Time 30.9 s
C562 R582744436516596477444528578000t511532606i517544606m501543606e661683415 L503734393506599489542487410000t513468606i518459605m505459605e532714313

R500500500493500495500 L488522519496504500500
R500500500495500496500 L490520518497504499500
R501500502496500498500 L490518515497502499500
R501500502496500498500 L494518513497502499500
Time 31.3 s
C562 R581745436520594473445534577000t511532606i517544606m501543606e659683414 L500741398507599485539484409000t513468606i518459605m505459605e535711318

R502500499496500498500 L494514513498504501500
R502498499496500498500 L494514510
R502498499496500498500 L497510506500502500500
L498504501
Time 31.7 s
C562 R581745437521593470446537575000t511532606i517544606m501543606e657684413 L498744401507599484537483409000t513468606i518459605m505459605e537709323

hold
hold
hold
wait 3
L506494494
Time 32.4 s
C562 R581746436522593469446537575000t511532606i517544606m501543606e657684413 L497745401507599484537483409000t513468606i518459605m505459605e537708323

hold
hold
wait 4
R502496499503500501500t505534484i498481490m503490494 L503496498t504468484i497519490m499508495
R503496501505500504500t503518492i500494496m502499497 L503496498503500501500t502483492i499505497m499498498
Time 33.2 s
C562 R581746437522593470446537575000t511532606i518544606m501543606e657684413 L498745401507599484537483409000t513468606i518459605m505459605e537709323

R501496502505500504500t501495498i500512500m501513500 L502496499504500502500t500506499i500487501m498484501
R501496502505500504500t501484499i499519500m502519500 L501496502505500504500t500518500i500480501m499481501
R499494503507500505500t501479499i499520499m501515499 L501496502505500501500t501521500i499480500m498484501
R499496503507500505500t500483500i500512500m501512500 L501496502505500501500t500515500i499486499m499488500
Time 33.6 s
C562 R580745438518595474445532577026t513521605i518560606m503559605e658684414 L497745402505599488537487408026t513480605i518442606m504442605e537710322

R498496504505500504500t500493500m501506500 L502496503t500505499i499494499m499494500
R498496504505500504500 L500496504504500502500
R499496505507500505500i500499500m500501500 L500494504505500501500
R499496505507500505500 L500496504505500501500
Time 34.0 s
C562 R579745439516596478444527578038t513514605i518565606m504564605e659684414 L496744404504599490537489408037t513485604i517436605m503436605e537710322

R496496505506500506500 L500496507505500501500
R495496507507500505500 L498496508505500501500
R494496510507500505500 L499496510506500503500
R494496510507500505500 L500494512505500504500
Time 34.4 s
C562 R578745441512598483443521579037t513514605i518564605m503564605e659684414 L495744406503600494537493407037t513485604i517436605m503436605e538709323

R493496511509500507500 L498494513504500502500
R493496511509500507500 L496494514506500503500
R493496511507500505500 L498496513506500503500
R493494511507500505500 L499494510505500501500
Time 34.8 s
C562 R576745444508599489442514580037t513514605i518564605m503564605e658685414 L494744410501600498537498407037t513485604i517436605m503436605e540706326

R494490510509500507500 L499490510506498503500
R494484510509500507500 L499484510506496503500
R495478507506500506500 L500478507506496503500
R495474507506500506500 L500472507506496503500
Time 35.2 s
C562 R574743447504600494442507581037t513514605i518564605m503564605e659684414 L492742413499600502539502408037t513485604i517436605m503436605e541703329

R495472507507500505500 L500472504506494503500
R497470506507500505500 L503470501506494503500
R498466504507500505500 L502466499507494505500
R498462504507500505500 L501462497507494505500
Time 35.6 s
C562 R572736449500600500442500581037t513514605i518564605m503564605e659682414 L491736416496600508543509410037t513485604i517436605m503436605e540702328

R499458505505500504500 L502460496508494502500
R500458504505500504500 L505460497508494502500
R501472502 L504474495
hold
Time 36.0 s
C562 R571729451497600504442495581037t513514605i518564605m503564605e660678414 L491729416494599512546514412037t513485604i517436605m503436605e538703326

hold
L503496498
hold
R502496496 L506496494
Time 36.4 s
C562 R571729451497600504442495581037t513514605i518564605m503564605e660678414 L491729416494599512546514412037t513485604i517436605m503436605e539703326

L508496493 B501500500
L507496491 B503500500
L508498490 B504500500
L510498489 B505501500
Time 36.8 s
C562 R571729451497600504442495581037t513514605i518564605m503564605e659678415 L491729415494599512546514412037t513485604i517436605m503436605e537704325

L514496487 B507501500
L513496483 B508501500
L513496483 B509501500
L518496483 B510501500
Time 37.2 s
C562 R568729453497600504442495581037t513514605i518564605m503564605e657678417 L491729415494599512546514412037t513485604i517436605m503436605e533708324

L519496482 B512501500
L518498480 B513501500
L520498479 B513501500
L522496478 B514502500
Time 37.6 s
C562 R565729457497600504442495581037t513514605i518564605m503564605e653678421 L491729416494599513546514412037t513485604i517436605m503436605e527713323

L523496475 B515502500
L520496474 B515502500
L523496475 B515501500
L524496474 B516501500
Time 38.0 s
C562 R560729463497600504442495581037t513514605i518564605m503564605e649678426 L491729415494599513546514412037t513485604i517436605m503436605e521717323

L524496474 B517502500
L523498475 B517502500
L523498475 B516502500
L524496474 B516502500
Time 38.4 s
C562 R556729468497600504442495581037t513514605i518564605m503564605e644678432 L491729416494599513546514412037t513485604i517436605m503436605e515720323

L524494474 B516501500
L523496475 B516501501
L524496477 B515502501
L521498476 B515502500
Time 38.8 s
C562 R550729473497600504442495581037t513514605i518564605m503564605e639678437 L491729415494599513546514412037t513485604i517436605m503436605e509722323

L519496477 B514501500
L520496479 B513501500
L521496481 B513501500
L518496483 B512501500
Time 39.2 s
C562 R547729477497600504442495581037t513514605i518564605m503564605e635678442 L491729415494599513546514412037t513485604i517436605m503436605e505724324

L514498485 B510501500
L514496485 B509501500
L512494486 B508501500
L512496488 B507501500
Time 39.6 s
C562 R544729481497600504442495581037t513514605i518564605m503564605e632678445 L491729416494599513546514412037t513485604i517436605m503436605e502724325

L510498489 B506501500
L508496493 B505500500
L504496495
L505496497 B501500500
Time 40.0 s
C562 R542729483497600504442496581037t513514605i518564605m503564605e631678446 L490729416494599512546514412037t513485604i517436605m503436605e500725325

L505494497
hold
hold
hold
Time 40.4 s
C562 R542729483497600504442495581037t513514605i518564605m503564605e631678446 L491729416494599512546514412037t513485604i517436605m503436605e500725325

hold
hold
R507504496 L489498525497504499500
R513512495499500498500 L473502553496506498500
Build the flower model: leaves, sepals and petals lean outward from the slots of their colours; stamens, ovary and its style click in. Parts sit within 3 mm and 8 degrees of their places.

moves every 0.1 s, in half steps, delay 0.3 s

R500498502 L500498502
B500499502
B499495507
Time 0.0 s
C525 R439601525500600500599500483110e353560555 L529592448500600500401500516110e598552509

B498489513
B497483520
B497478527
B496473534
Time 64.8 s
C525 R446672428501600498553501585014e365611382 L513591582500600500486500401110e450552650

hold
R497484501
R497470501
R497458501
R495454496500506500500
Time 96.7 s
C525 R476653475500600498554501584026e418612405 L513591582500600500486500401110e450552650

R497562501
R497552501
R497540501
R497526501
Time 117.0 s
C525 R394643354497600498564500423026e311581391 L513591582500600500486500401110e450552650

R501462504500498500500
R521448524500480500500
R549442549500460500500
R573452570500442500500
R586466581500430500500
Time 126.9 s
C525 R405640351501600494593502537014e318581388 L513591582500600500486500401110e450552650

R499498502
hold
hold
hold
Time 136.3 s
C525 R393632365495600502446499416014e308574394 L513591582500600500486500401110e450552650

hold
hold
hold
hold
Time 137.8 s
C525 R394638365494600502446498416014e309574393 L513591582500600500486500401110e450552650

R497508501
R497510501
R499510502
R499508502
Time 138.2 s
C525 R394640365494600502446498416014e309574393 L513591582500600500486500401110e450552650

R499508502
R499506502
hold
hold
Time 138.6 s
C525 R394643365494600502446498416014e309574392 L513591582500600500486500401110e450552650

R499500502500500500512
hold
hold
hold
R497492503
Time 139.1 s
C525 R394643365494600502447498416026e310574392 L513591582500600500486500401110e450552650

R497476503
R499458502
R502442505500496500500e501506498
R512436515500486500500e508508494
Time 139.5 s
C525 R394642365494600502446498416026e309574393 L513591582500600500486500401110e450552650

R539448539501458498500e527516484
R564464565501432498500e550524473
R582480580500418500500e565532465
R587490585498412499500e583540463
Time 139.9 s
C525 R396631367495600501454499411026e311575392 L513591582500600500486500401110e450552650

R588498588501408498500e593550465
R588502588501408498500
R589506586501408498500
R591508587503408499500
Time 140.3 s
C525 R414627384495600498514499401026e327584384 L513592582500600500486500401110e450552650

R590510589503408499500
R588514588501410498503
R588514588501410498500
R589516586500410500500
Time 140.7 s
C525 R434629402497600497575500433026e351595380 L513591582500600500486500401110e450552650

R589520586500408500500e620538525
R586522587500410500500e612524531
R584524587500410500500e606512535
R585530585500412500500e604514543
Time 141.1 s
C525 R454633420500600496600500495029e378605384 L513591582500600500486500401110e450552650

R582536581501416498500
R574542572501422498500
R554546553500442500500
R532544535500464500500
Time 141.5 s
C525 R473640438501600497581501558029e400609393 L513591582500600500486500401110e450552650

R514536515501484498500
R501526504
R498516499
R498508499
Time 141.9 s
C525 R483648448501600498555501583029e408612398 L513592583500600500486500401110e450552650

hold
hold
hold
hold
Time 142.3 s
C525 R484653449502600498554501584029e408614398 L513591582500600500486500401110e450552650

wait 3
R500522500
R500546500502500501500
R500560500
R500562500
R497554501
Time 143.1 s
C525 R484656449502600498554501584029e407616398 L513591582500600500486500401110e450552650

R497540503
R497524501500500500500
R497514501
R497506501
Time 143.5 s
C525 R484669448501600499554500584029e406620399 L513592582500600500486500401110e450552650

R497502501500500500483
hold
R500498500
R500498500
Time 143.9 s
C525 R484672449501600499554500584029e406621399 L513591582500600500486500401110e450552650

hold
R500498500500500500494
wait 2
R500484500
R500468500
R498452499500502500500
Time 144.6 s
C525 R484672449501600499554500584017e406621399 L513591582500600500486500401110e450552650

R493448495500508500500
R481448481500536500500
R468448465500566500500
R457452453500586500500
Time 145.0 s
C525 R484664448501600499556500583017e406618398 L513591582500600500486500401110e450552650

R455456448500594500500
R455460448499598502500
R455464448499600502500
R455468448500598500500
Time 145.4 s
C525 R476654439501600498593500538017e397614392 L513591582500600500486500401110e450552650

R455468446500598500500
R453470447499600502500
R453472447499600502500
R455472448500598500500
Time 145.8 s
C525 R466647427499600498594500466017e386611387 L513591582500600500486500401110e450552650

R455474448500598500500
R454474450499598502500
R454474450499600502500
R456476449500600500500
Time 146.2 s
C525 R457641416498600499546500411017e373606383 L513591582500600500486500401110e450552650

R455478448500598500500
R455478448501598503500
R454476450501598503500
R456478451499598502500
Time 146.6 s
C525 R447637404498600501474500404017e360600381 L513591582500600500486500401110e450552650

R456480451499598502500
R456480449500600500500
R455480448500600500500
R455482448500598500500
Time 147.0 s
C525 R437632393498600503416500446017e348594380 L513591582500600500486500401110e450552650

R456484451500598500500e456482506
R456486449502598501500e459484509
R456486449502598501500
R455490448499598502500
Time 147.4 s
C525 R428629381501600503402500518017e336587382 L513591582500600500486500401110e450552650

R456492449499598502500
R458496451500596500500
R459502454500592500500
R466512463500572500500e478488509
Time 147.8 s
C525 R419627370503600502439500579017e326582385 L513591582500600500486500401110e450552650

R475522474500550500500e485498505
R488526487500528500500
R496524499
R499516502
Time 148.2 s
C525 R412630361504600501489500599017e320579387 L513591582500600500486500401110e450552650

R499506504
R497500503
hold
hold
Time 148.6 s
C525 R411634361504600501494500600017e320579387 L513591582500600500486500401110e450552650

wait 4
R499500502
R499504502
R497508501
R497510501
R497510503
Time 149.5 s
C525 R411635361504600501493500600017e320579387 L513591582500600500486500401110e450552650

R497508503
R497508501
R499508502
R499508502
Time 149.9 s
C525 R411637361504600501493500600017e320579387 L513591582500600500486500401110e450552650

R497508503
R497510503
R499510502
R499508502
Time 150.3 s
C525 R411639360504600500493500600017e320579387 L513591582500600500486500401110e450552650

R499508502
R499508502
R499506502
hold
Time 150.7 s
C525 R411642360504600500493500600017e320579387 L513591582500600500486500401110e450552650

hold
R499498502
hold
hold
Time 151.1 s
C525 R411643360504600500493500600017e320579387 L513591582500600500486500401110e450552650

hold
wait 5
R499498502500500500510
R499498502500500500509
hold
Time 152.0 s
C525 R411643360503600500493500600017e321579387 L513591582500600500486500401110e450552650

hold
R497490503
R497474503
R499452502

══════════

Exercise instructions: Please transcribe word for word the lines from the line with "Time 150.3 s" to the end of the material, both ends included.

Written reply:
Time 150.3 s
C525 R411639360504600500493500600017e320579387 L513591582500600500486500401110e450552650

R499508502
R499508502
R499506502
hold
Time 150.7 s
C525 R411642360504600500493500600017e320579387 L513591582500600500486500401110e450552650

hold
R499498502
hold
hold
Time 151.1 s
C525 R411643360504600500493500600017e320579387 L513591582500600500486500401110e450552650

hold
wait 5
R499498502500500500510
R499498502500500500509
hold
Time 152.0 s
C525 R411643360503600500493500600017e321579387 L513591582500600500486500401110e450552650

hold
R497490503
R497474503
R499452502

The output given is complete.